Sperm immobilization

Hypo osmotic swelling

Acrosome

In vitro

ABSTRACT

A previous study conducted in our department, showed that 50% ethanolic extract of the roots of Achyranthes aspera possess spermatotoxic effects. Preliminary studies also revealed that the active principle may be a protein. In this study a 58 kDa Achyranthes protein (Ap) was isolated from Achyranthes aspera using standard protocols and their effects on the rat sperm was studied in vitro in comparison with nonoxynol-9 (N-9). The sperm immobilization studies showed that about 150[micro]g of Ap was able to immobilize sperms completely within seconds at a lower concentration than N-9 (250[micro]g). The sperm revival test revealed that the spermicidal effect was irreversible. There was also a significant reduction in sperm viability and hypo-osmotic swelling in the Ap-treated and N-9 treated groups in comparison to the control. In the Ap and N-9 treated groups the number of acrosome reacted cells were found to be high and it also caused agglutination of the sperms indicating the loss of intactness of the plasma membrane which was further supported by the significant reduction in the activity of membrane bound 5' nucleotidase and acrosin enzyme. Hence this study showed that the protein isolated from the roots of Achyranthes aspera possess spermicidal activity in vitro and can act as a spermicide similar to that of nonoxynold 9. Ap also possessed spermicidal activity against human sperms in vitro.
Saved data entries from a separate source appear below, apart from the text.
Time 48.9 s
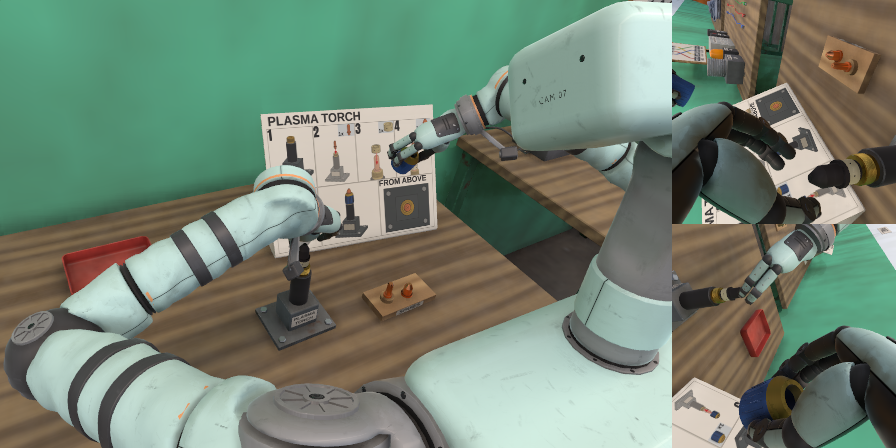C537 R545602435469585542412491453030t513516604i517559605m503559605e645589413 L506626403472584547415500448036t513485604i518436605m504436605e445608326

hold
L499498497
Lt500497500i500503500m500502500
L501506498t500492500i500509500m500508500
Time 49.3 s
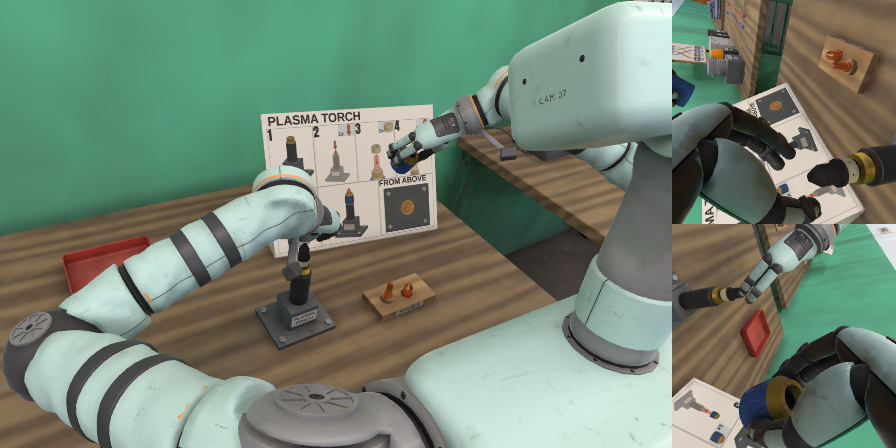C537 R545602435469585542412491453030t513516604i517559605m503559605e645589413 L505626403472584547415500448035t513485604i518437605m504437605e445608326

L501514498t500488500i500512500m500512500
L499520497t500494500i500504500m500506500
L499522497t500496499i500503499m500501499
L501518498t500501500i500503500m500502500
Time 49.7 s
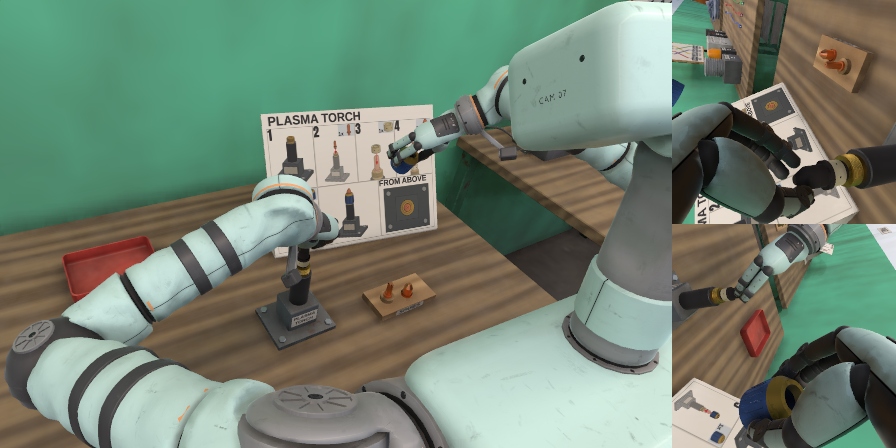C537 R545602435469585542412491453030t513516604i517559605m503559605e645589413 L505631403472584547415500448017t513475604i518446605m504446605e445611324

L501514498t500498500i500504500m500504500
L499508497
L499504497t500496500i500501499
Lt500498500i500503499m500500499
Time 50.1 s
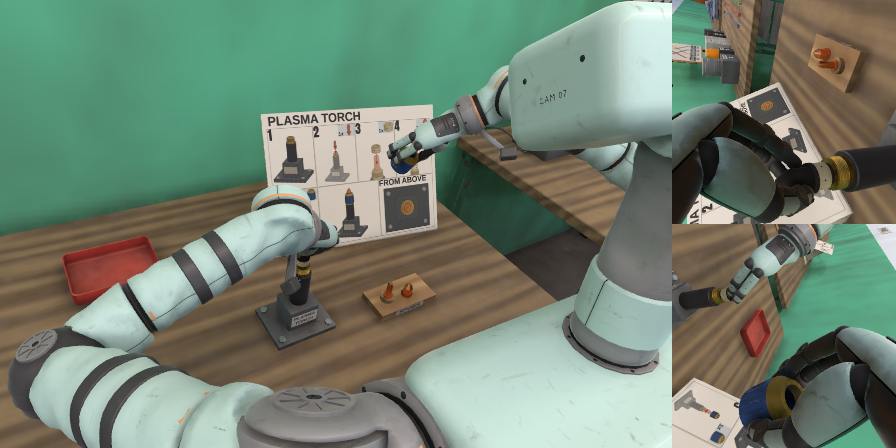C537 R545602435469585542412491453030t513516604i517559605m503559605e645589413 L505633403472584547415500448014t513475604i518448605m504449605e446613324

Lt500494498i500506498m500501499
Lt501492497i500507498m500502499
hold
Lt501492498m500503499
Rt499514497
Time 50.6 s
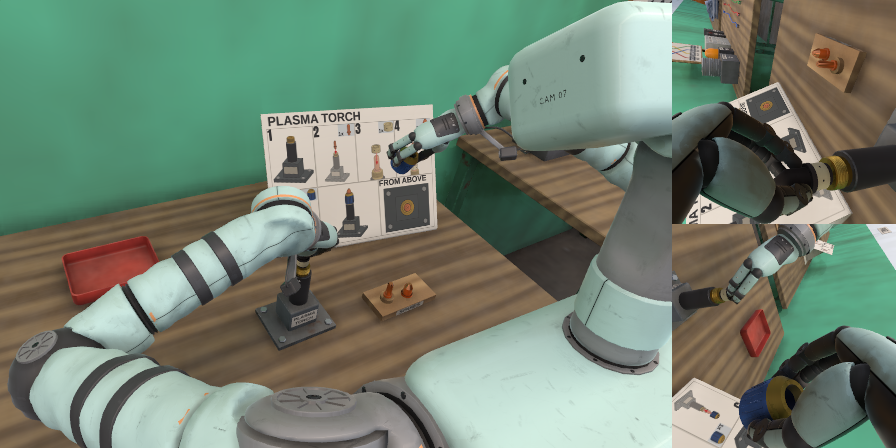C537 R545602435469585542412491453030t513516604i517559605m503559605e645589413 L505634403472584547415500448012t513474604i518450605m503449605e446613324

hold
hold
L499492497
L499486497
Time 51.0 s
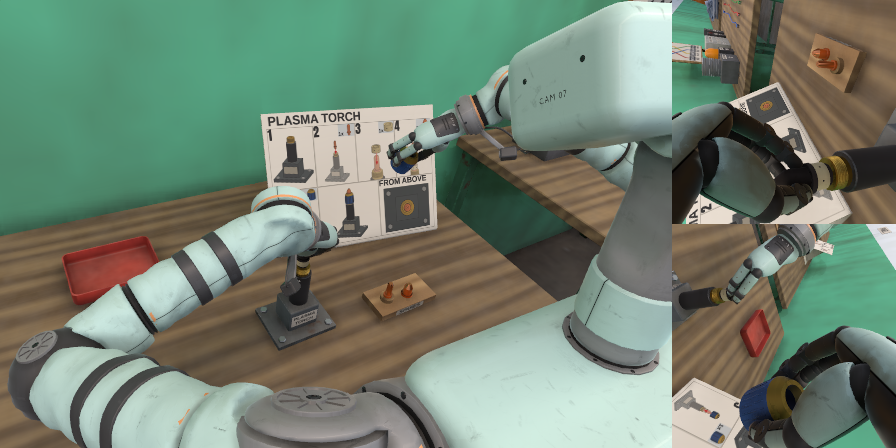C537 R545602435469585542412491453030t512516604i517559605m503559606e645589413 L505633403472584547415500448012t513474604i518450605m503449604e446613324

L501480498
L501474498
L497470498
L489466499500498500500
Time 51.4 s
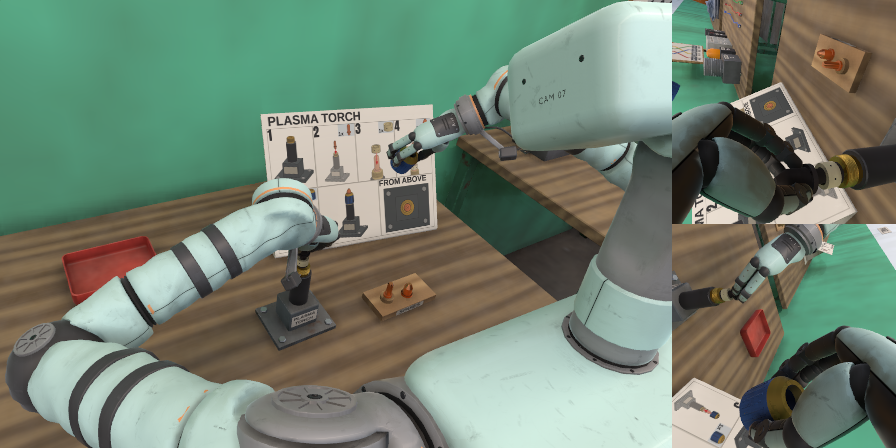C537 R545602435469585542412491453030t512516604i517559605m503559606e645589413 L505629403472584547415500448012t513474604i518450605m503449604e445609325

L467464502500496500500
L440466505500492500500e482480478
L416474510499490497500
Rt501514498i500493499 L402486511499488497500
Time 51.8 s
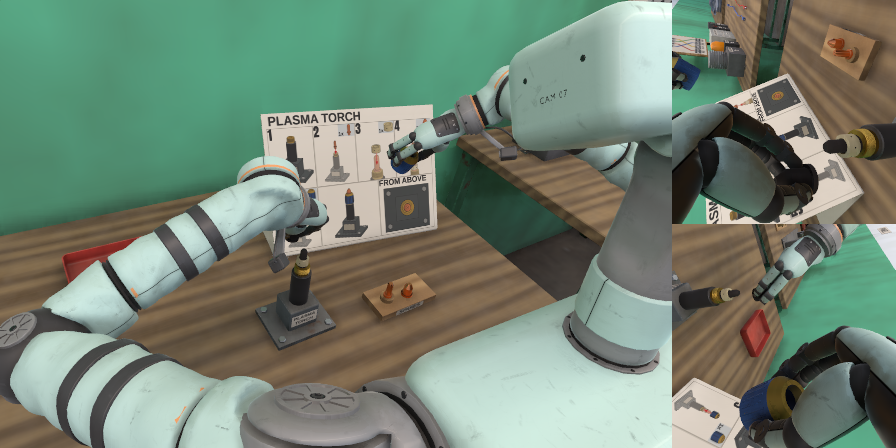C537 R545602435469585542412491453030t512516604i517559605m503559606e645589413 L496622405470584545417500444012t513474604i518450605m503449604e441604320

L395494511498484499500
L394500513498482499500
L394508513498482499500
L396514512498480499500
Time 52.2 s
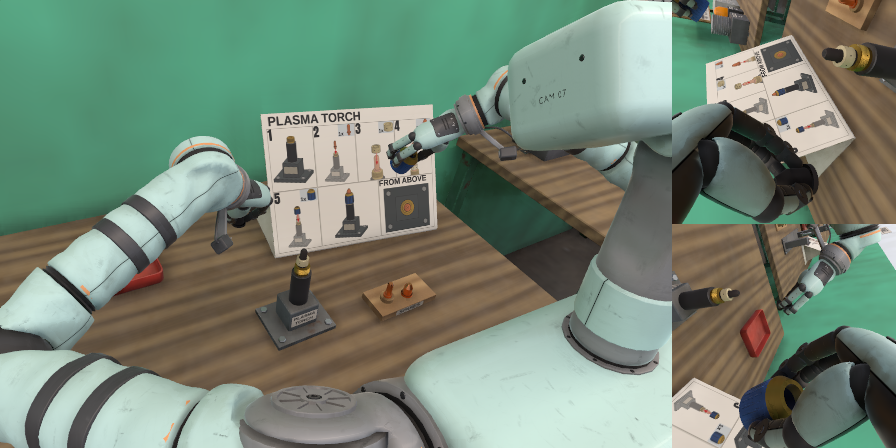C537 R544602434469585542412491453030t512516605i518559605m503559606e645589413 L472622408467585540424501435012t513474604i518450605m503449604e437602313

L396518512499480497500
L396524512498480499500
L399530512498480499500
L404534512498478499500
[c] 2011 Elsevier GmbH. All rights reserved.

Introduction

Achyranthes aspera belongs to the family of Amaranthaceae. The whole plant is used as estrogenic, antibacterial, anti inflammatory and diuretic. There are many reports on the antifertility action of Achyranthes aspera. The ethanolic and chloroform extracts of the roots of Achyranthes aspera possess anti implantational and estrogenic properties (Vasudev and Sharma 2007). Studies using the ethanolic leaf extracts also showed anti androgenic and aborti-ficant property (Workinesh et al. 2007). A composite extract of 50% ethanolic leaf extract of Achyranthes aspera and Stephania her-nandifolia possess contraceptive and spermicidal activity in male rats (Paul et al. 2006). There are hardly any reports on the active component from Achyranthes aspera which possess antifertility effects.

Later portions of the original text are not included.